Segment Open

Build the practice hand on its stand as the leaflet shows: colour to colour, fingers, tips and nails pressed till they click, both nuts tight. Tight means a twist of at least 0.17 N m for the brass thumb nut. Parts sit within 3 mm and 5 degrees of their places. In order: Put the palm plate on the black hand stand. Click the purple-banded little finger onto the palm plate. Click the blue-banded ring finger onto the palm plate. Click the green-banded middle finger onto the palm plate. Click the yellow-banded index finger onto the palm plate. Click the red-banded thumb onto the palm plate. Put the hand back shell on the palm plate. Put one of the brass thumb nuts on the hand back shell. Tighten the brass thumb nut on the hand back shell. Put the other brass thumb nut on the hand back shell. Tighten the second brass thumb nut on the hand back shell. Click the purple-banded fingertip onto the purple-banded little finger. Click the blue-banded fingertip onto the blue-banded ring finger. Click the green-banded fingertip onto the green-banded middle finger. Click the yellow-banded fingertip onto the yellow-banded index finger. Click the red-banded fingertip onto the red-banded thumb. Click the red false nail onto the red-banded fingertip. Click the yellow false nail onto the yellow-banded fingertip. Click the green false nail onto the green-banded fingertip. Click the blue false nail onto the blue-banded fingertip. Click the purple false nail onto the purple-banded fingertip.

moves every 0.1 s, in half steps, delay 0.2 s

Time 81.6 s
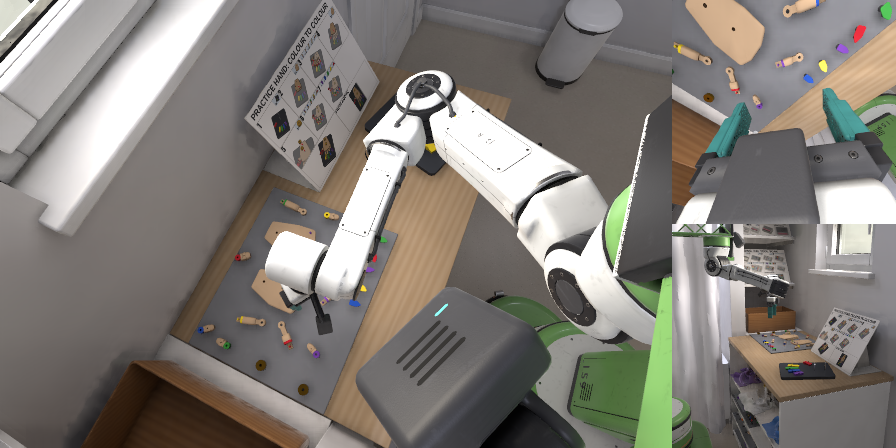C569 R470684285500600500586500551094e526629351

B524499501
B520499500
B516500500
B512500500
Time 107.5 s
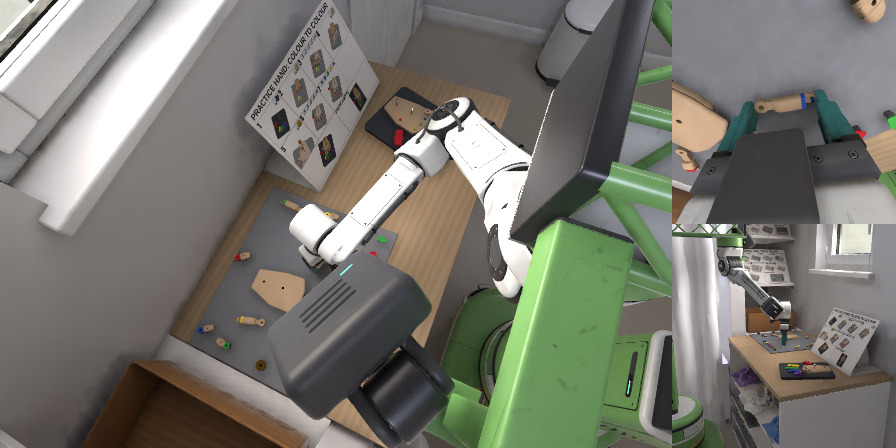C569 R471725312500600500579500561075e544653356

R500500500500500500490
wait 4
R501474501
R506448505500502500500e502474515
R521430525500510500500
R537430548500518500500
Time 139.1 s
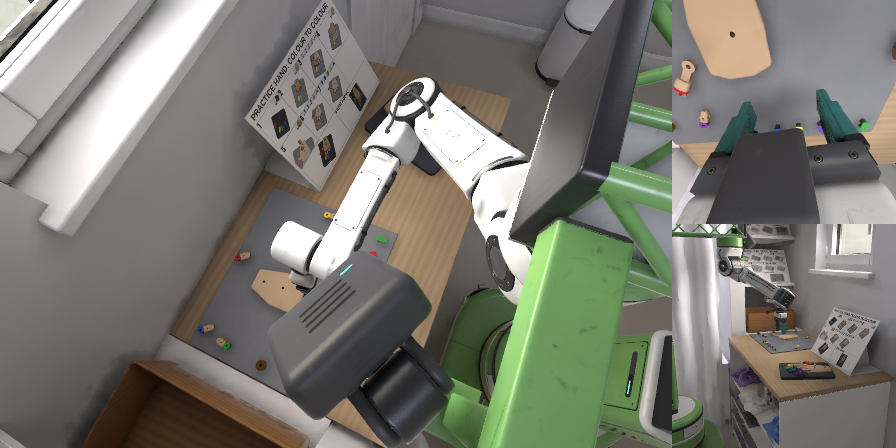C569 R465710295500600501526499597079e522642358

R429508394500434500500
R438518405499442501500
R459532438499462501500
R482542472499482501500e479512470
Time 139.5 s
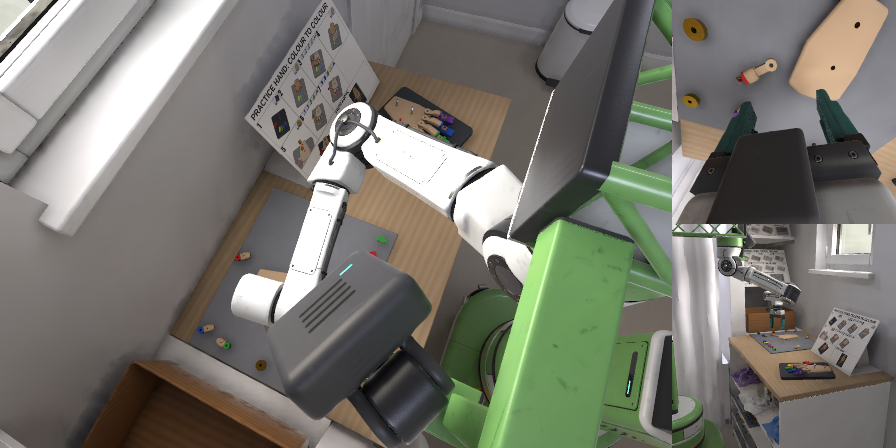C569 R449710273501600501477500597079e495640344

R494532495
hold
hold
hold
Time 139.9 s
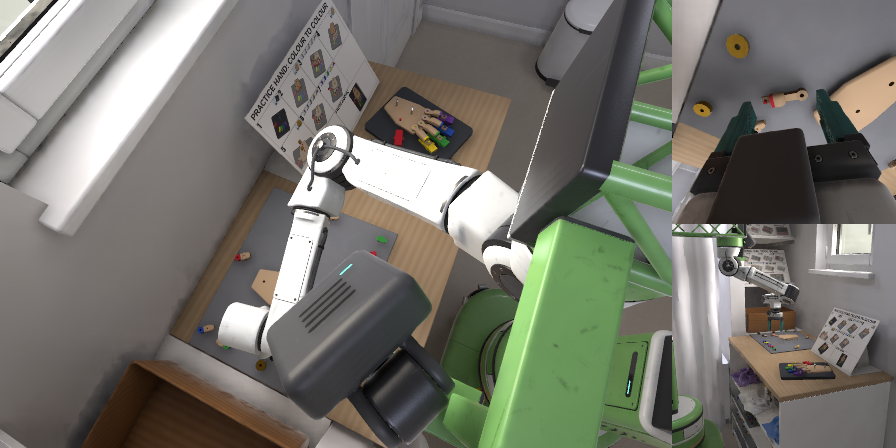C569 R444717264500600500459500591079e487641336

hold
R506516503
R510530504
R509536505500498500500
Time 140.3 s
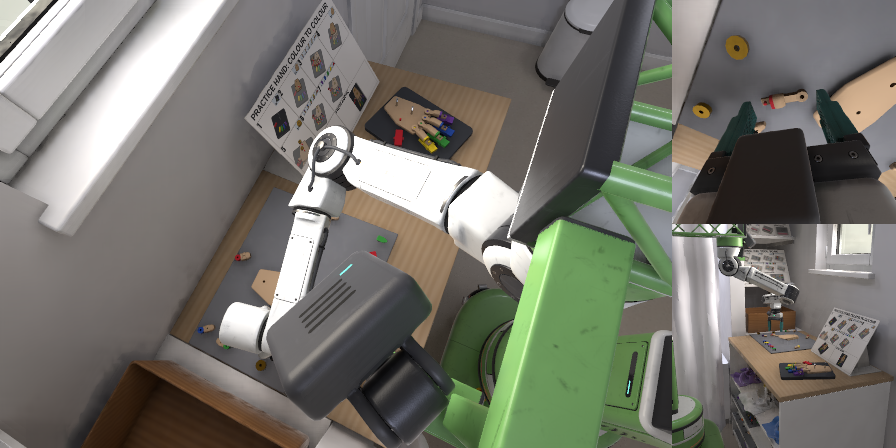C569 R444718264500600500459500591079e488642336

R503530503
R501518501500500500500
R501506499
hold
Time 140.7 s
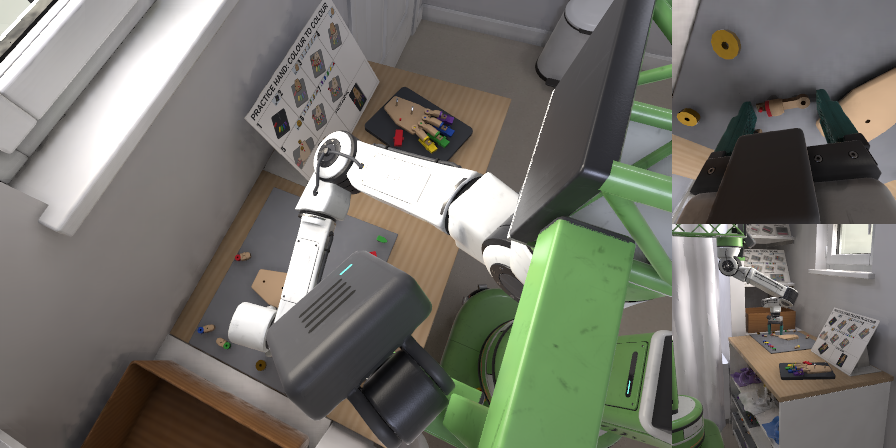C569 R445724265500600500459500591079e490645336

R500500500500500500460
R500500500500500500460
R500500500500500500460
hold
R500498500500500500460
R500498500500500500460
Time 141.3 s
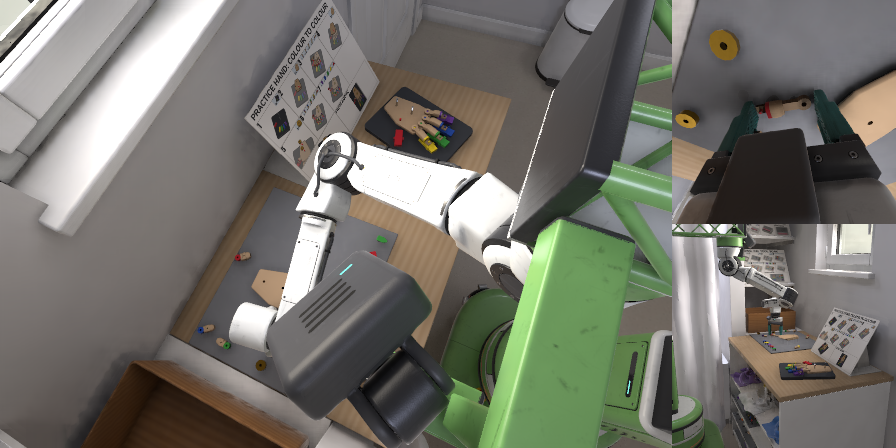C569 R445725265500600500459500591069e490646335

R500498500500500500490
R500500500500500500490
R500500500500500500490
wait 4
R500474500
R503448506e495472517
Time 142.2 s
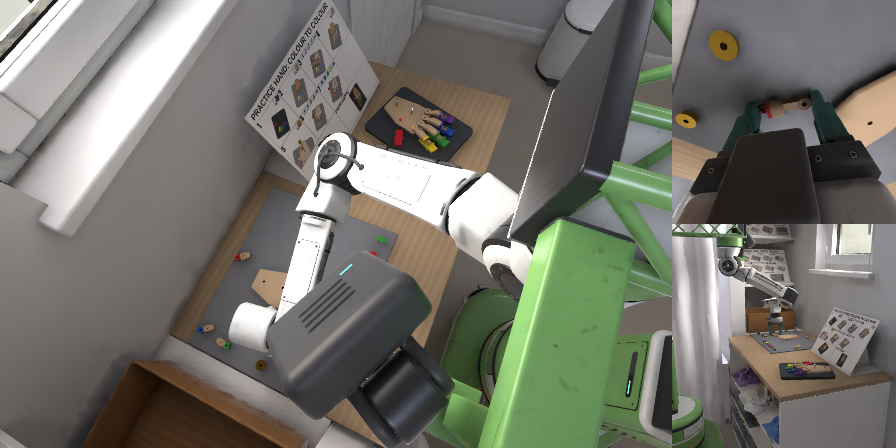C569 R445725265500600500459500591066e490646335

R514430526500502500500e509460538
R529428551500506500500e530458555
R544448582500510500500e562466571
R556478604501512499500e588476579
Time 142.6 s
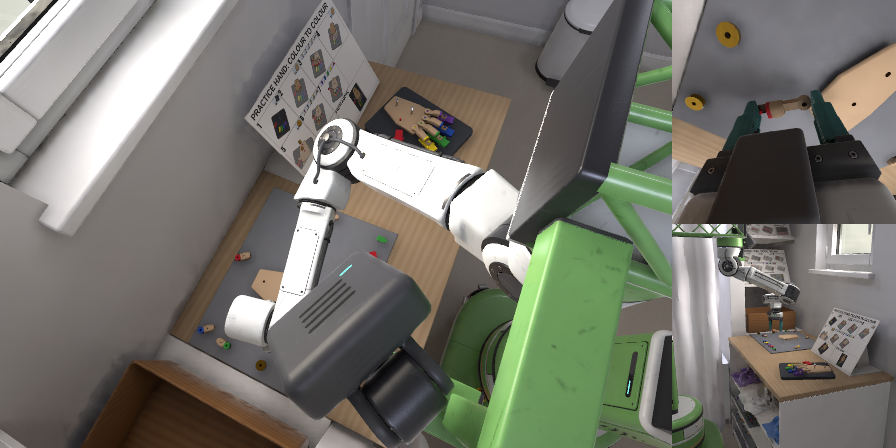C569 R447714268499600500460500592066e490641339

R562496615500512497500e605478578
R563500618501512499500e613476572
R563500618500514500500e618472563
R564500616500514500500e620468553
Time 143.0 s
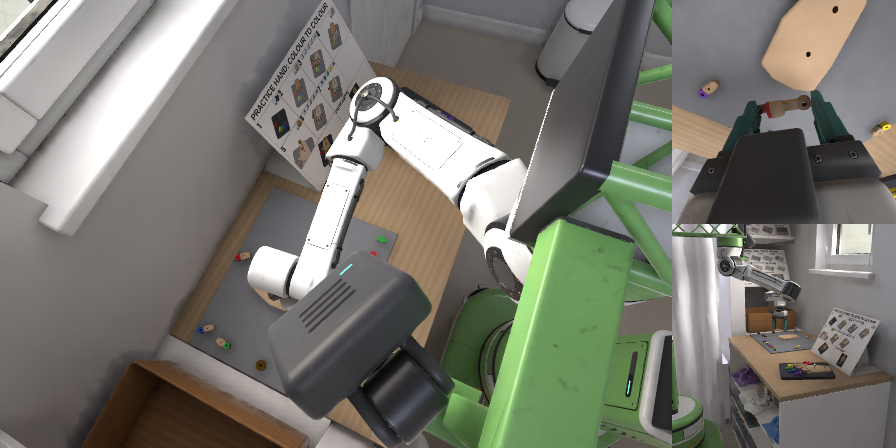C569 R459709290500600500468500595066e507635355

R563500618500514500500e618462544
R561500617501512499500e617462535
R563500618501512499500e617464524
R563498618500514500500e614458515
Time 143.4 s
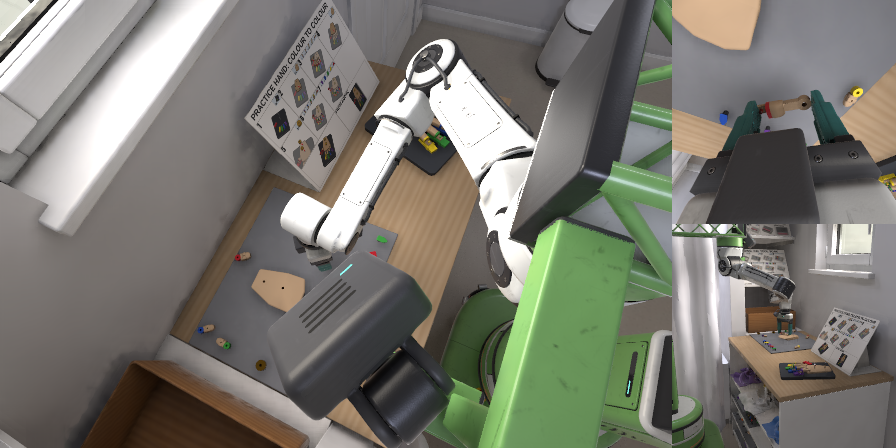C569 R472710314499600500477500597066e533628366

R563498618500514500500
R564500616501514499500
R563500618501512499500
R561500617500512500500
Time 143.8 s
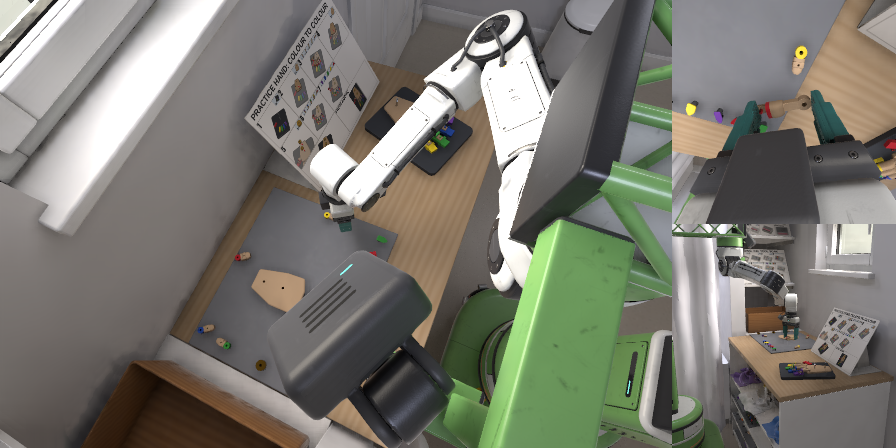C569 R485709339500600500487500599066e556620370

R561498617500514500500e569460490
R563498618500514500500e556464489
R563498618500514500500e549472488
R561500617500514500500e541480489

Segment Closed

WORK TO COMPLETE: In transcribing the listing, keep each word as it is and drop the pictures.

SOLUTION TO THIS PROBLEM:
Build the practice hand on its stand as the leaflet shows: colour to colour, fingers, tips and nails pressed till they click, both nuts tight. Tight means a twist of at least 0.17 N m for the brass thumb nut. Parts sit within 3 mm and 5 degrees of their places. In order: Put the palm plate on the black hand stand. Click the purple-banded little finger onto the palm plate. Click the blue-banded ring finger onto the palm plate. Click the green-banded middle finger onto the palm plate. Click the yellow-banded index finger onto the palm plate. Click the red-banded thumb onto the palm plate. Put the hand back shell on the palm plate. Put one of the brass thumb nuts on the hand back shell. Tighten the brass thumb nut on the hand back shell. Put the other brass thumb nut on the hand back shell. Tighten the second brass thumb nut on the hand back shell. Click the purple-banded fingertip onto the purple-banded little finger. Click the blue-banded fingertip onto the blue-banded ring finger. Click the green-banded fingertip onto the green-banded middle finger. Click the yellow-banded fingertip onto the yellow-banded index finger. Click the red-banded fingertip onto the red-banded thumb. Click the red false nail onto the red-banded fingertip. Click the yellow false nail onto the yellow-banded fingertip. Click the green false nail onto the green-banded fingertip. Click the blue false nail onto the blue-banded fingertip. Click the purple false nail onto the purple-banded fingertip.

moves every 0.1 s, in half steps, delay 0.2 s

Time 81.6 s
C569 R470684285500600500586500551094e526629351

B524499501
B520499500
B516500500
B512500500
Time 107.5 s
C569 R471725312500600500579500561075e544653356

R500500500500500500490
wait 4
R501474501
R506448505500502500500e502474515
R521430525500510500500
R537430548500518500500
Time 139.1 s
C569 R465710295500600501526499597079e522642358

R429508394500434500500
R438518405499442501500
R459532438499462501500
R482542472499482501500e479512470
Time 139.5 s
C569 R449710273501600501477500597079e495640344

R494532495
hold
hold
hold
Time 139.9 s
C569 R444717264500600500459500591079e487641336

hold
R506516503
R510530504
R509536505500498500500
Time 140.3 s
C569 R444718264500600500459500591079e488642336

R503530503
R501518501500500500500
R501506499
hold
Time 140.7 s
C569 R445724265500600500459500591079e490645336

R500500500500500500460
R500500500500500500460
R500500500500500500460
hold
R500498500500500500460
R500498500500500500460
Time 141.3 s
C569 R445725265500600500459500591069e490646335

R500498500500500500490
R500500500500500500490
R500500500500500500490
wait 4
R500474500
R503448506e495472517
Time 142.2 s
C569 R445725265500600500459500591066e490646335

R514430526500502500500e509460538
R529428551500506500500e530458555
R544448582500510500500e562466571
R556478604501512499500e588476579
Time 142.6 s
C569 R447714268499600500460500592066e490641339

R562496615500512497500e605478578
R563500618501512499500e613476572
R563500618500514500500e618472563
R564500616500514500500e620468553
Time 143.0 s
C569 R459709290500600500468500595066e507635355

R563500618500514500500e618462544
R561500617501512499500e617462535
R563500618501512499500e617464524
R563498618500514500500e614458515
Time 143.4 s
C569 R472710314499600500477500597066e533628366

R563498618500514500500
R564500616501514499500
R563500618501512499500
R561500617500512500500
Time 143.8 s
C569 R485709339500600500487500599066e556620370

R561498617500514500500e569460490
R563498618500514500500e556464489
R563498618500514500500e549472488
R561500617500514500500e541480489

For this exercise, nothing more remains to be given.